Support Questions

Find answers, ask questions, and share your expertise
Announcements
Celebrating as our community reaches 100,000 members! Thank you!

How to import hive metadata in Apache Atlas ??

avatar
Expert Contributor

Hey Guys,

I am trying to import hive metadata in Apache atlas, i ran import-hive.sh but ran into below notification.

Thank you,

Subash

1 ACCEPTED SOLUTION

avatar
Master Guru

I ran into this timeout before. I found I had ranger enabled on kafka and the api would time out. can you verify you have ranger disabled on kafka topic, or give correct permission to atlas user.

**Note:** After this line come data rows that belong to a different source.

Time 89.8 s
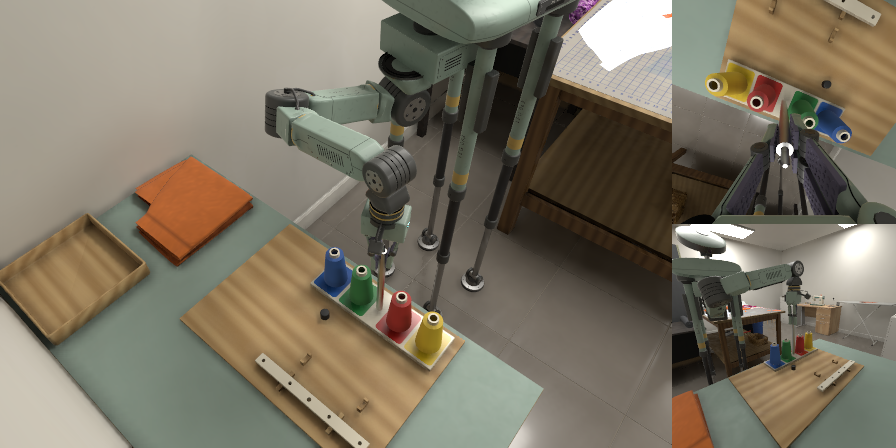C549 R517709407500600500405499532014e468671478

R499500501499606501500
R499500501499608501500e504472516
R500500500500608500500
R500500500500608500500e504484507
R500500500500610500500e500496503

View solution in original post

10 REPLIES 10

avatar
Expert Contributor

/usr/lib/jvm/jre/bin/java and/or /usr/lib/jvm/jre/bin/jar not found on the system. Please make sure java and jar commands are available.

avatar
Super Collaborator

Hi @subash sharma,

Make sure your Java environment is configured properly - for example JAVA_HOME.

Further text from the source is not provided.